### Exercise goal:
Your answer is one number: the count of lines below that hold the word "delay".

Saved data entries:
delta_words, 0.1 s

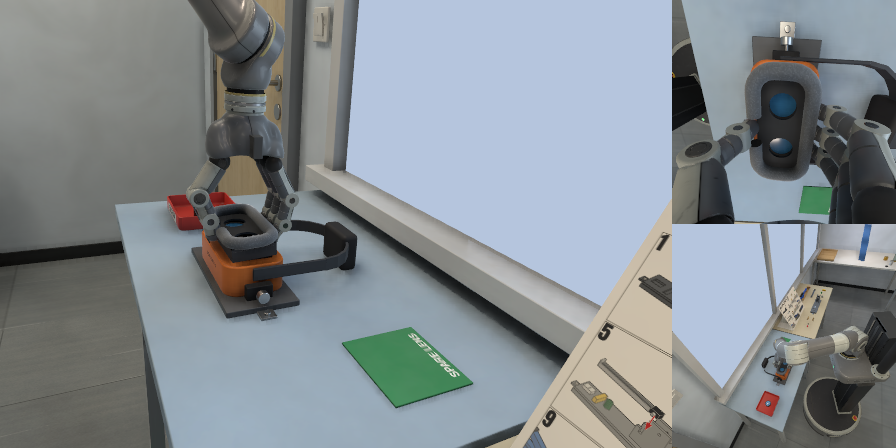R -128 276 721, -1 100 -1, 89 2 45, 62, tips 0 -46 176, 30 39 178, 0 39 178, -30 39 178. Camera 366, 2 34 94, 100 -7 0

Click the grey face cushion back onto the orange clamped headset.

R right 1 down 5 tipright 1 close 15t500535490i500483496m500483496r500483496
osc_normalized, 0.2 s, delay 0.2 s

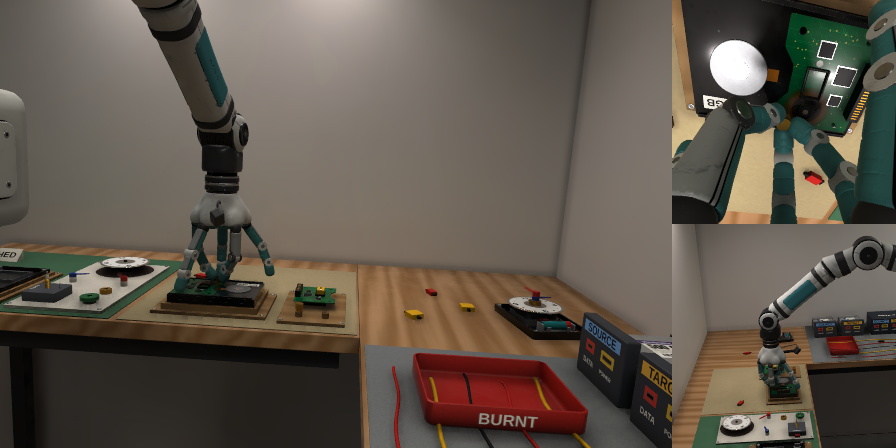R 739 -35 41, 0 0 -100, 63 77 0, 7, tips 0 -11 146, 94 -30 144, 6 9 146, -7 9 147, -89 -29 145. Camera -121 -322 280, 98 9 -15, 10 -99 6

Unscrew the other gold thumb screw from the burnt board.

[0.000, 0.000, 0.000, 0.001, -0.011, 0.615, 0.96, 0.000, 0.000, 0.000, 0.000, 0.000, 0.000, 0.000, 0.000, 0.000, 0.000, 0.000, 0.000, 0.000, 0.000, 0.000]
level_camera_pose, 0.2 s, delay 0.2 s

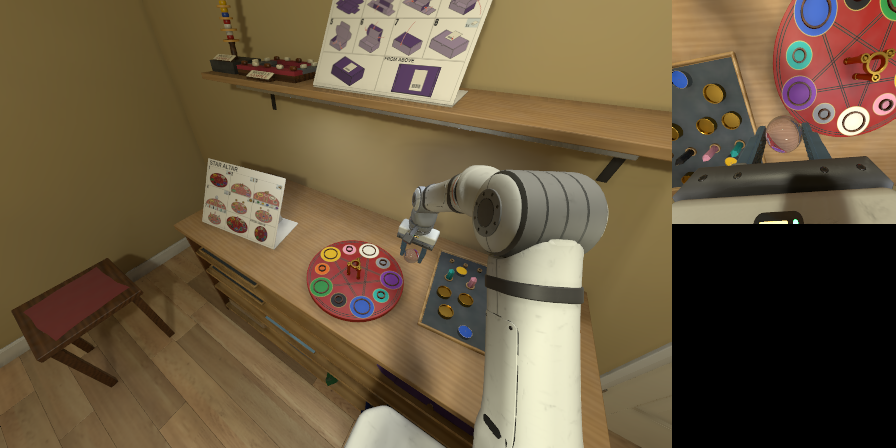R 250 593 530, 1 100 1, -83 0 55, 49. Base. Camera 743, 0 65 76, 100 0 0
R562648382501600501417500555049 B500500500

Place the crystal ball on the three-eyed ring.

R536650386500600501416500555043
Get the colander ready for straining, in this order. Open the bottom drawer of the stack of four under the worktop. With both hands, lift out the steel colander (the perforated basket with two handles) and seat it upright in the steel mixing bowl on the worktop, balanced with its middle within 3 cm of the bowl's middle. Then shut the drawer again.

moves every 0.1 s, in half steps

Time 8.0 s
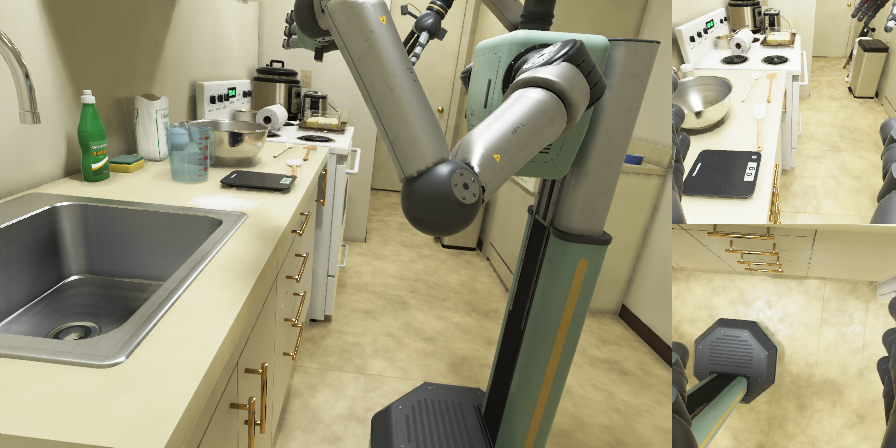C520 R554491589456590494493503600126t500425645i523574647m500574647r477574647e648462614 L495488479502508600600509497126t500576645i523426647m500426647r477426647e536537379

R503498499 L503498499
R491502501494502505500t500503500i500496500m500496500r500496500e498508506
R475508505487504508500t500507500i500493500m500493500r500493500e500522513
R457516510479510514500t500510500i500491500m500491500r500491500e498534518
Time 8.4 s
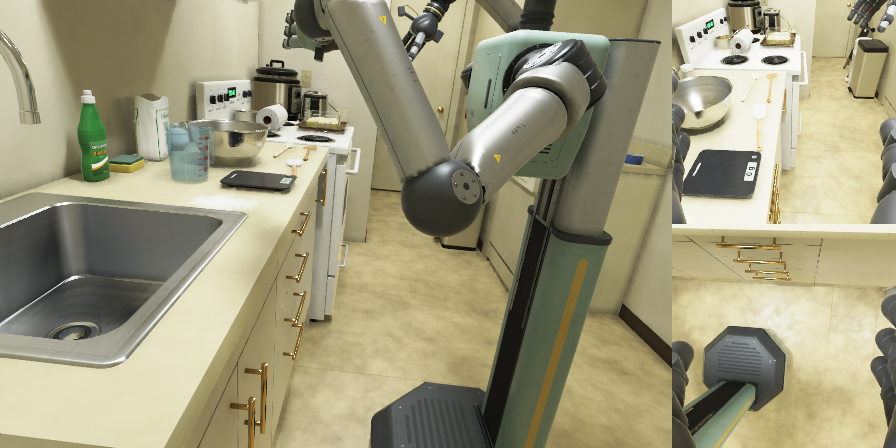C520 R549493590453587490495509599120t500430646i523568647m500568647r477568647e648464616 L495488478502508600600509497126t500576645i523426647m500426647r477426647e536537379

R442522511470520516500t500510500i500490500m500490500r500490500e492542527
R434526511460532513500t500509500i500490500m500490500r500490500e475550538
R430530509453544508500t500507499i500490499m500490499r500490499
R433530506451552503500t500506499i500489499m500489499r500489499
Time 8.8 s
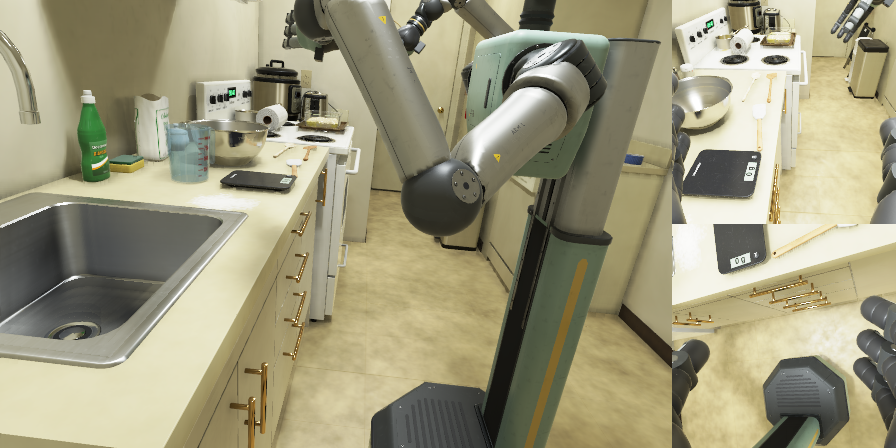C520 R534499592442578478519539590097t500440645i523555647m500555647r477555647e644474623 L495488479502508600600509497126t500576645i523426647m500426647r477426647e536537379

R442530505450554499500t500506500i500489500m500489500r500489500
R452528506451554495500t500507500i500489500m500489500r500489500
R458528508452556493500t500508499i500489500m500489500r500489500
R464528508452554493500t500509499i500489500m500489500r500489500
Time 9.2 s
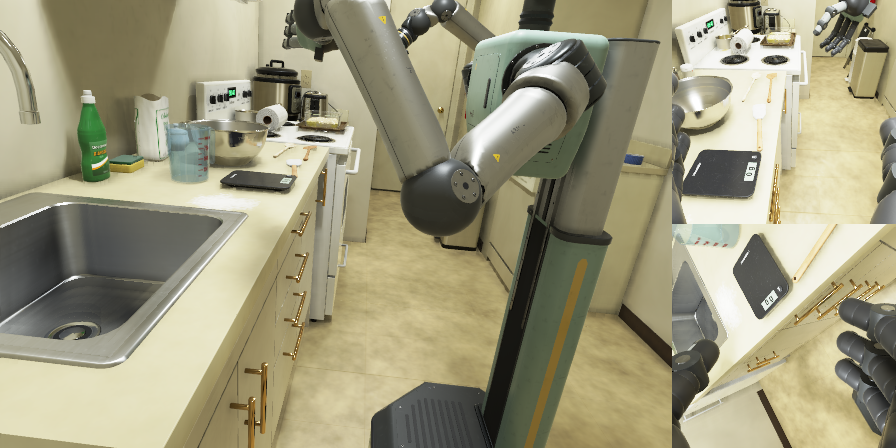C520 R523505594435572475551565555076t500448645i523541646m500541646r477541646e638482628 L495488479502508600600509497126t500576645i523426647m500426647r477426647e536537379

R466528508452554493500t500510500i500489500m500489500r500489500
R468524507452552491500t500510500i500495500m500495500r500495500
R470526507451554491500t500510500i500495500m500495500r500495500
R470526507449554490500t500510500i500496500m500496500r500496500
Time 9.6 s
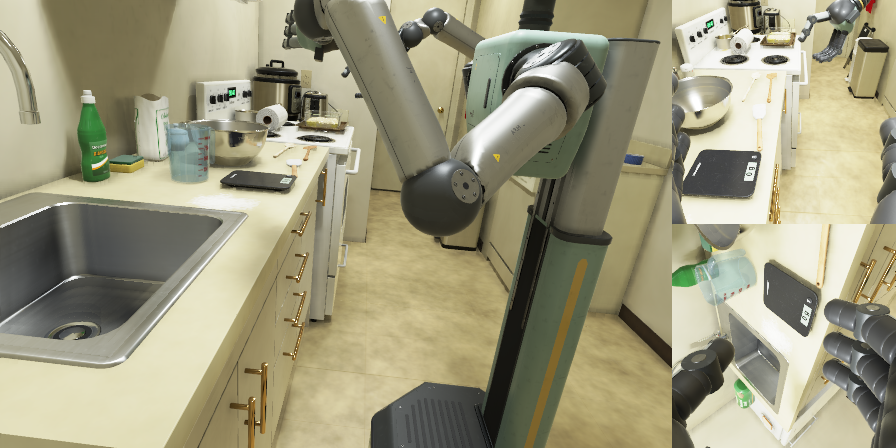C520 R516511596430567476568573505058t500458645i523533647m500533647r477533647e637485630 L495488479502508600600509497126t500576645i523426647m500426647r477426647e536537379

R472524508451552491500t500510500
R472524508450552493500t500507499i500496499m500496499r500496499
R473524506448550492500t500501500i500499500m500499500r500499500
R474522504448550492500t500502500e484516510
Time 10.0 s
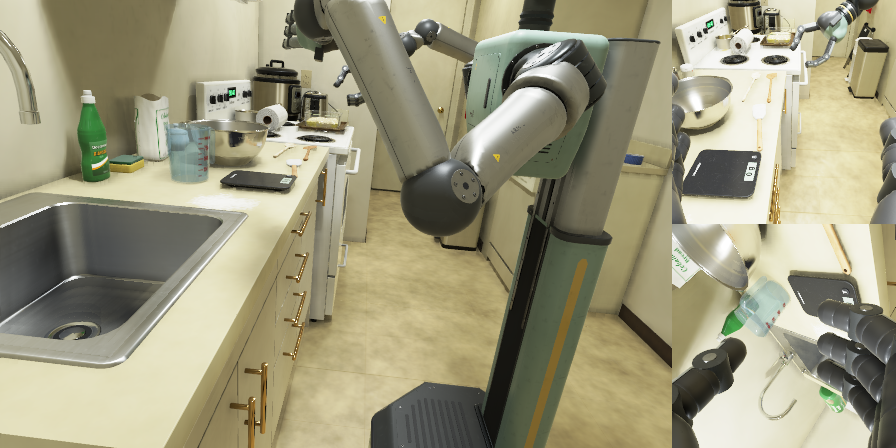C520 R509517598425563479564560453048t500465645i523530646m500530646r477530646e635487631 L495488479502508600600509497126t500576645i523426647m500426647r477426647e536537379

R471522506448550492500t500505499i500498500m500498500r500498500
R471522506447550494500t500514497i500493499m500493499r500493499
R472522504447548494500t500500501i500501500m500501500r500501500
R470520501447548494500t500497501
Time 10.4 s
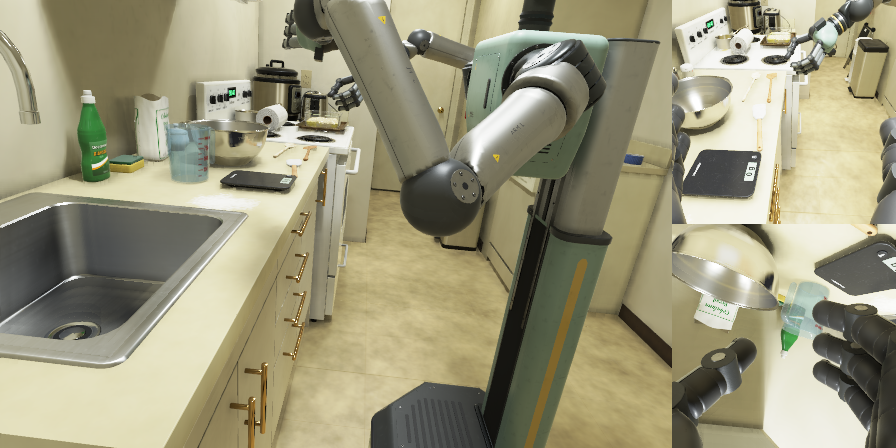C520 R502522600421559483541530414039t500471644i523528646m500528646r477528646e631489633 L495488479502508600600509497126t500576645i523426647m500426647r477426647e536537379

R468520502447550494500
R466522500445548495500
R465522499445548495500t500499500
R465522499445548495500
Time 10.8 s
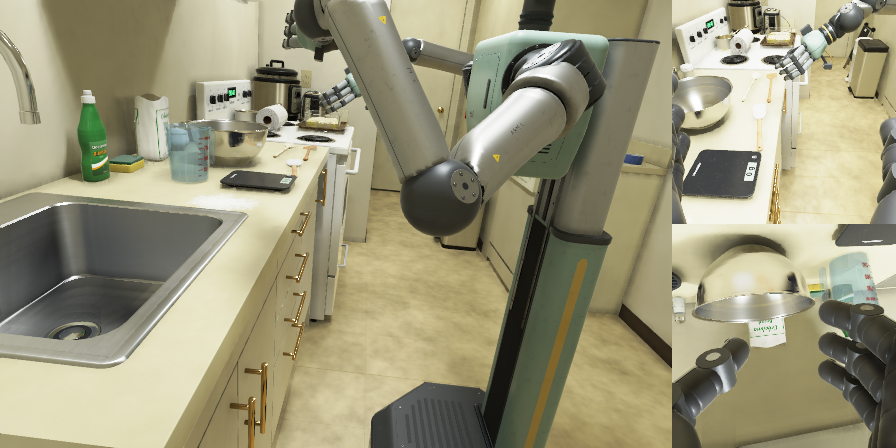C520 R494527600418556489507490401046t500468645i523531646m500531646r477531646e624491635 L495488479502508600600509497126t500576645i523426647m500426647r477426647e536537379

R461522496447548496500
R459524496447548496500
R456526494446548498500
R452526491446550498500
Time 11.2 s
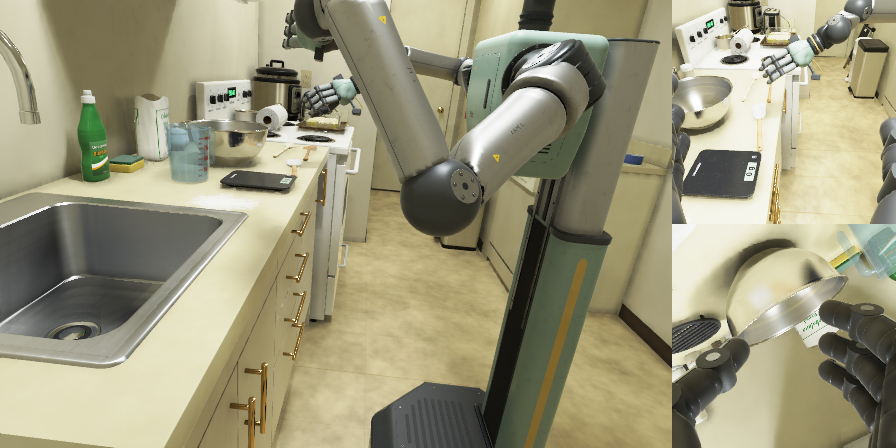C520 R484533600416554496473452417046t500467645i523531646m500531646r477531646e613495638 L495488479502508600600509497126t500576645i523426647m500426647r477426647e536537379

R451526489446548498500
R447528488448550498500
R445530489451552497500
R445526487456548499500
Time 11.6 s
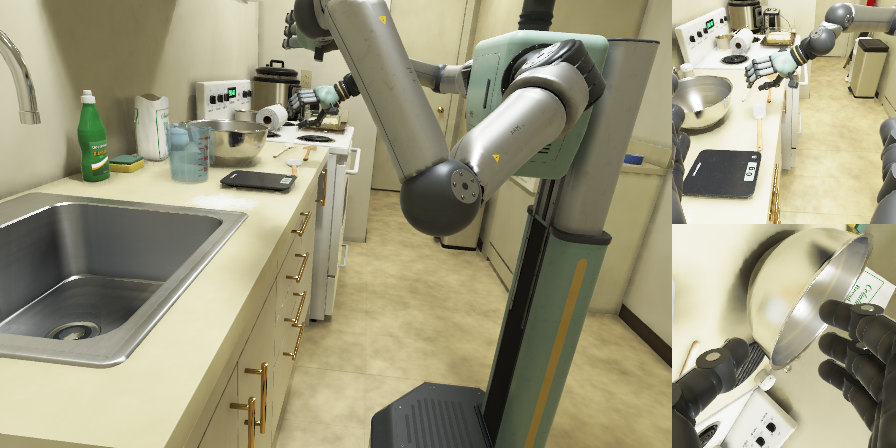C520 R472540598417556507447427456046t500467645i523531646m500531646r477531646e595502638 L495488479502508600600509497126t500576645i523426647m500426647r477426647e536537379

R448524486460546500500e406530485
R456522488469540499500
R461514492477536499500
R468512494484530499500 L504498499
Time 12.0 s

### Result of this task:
2